BUSERJATIM.COM –
MAROS, SULAWESI SELATAN —
Sebuah pesawat ATR 42-500 milik PT Indonesia Air Transport dengan registrasi PK-THT dilaporkan hilang kontak (lost contact) saat menjalani penerbangan dari Yogyakarta menuju Makassar, Sabtu (17/01/2026).
Informasi tersebut diperoleh dari AirNav Makassar pada pukul 13.17 WITA, bertempat di Bandar Udara Internasional Sultan Hasanuddin. Pesawat terakhir terpantau di wilayah Kabupaten Maros – Kabupaten Pangkep dengan titik koordinat 04°57’08” S – 119°42’54” E.
Data Pesawat
Operator: PT Indonesia Air Transport
Tipe Pesawat: ATR 42-500
Registrasi: PK-THT
Rute: Yogyakarta (JOG) – Makassar
Daftar Awak Pesawat
- Capt. Andy Dahananto
- FO Yudha Mahardika
- Capt. Sukardi
- Hariadi
- Frankyd Tanamal
- Junaidi
- Florencia Lolita
- Aprilita S
Data Penumpang
- Deden
- Ferry
- Yoga
Kronologis Kejadian
Pesawat PK-THT berangkat dari Bandara Adisutjipto Yogyakarta pada pukul 09.08 WITA dengan estimasi tiba di Makassar pukul 12.22 WITA.
Pada pukul 12.23 WITA, pesawat mendapat instruksi dari Makassar Radar (APP) untuk melakukan Intercept ILS Runway 21 via Openg pada ketinggian 5.300 feet. Namun pesawat dilaporkan melewati titik yang ditentukan.
Pengendali lalu lintas udara kemudian menginstruksikan perubahan heading menuju Final Runway 21. Setelah beberapa kali pengulangan instruksi heading, kontak dengan pesawat terputus.

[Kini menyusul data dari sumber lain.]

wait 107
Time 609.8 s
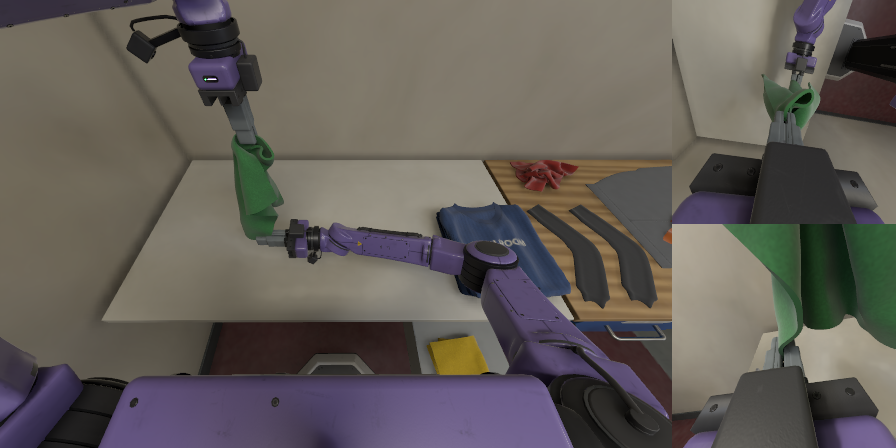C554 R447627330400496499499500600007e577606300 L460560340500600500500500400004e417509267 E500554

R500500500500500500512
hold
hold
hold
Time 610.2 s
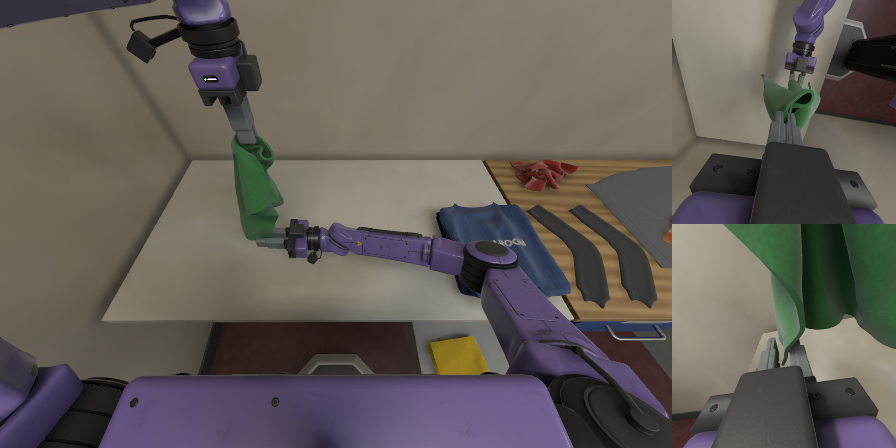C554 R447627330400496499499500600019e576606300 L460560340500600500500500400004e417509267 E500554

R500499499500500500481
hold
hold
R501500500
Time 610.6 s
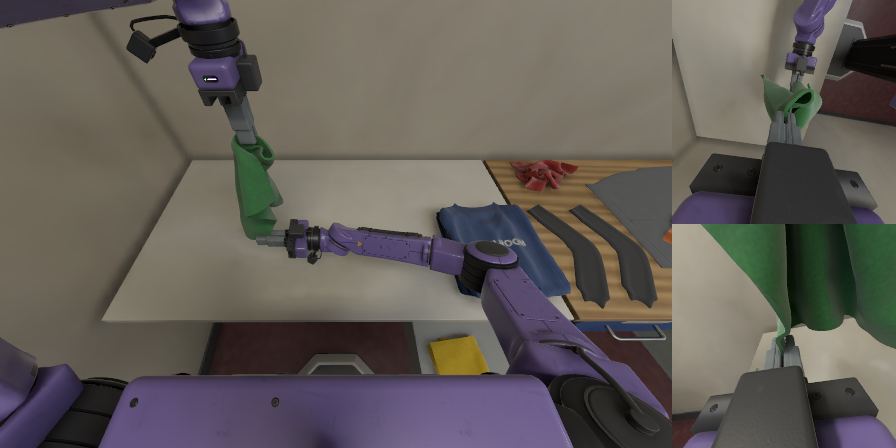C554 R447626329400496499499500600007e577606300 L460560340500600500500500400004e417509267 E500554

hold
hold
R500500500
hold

Upaya komunikasi lanjutan oleh APP maupun Tower tidak mendapat respons.
Upaya Pencarian dan Penyelamatan
Menindaklanjuti kejadian tersebut, Kantor SAR Makassar langsung mengerahkan:
15 personel SAR
1 unit truk personel
1 unit rescue car
1 unit drone pencarian
Pada pukul 14.00 WITA, tim gabungan yang terdiri dari SAR, Polsek Bantimurung, dan Denintel Kodau II bergerak menuju titik koordinat terakhir pesawat.

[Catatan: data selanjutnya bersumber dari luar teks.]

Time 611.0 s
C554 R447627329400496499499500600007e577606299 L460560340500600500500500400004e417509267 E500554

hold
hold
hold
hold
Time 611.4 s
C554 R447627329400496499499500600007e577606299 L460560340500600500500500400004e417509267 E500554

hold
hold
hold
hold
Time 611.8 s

Selanjutnya pada pukul 15.40 WITA, dibentuk tim sukarelawan untuk melakukan penyisiran wilayah yang diduga sebagai lokasi jatuhnya pesawat.
Pukul 16.30 WITA, 1 unit helikopter Caracal milik TNI AU diberangkatkan dengan misi Search and Rescue (SAR) menuju area pencarian.
Analisa Awal
Berdasarkan data sementara, lost contact pesawat diduga kuat akibat gangguan sistem navigasi, sehingga pesawat diperkirakan berada atau jatuh di sekitar wilayah Kabupaten Maros atau Kabupaten Pangkep.

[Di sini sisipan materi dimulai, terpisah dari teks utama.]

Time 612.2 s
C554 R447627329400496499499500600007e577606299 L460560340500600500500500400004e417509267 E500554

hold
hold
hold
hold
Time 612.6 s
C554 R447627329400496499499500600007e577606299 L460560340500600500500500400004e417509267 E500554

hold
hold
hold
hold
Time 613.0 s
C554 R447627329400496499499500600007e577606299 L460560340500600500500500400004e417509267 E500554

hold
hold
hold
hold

Saat ini personel gabungan telah melakukan konsolidasi di Lingkungan Panaikang, Kelurahan Leang-Leang, Kabupaten Maros, serta mengumpulkan keterangan warga yang diduga berada di sekitar titik terakhir pesawat terpantau
Tindakan dan Rekomendasi
Aparat gabungan TNI, Polri, Kantor SAR, dan unsur masyarakat terus melakukan koordinasi intensif dalam operasi pencarian. Pencarian diperluas dengan pemanfaatan drone dan dukungan udara, serta pelaporan berjenjang kepada komando atas.
Hingga pukul 16.35 WITA, Tim SAR gabungan masih melakukan pencarian aktif terhadap pesawat Indonesia Air Transport ATR 42-500 PK-THT.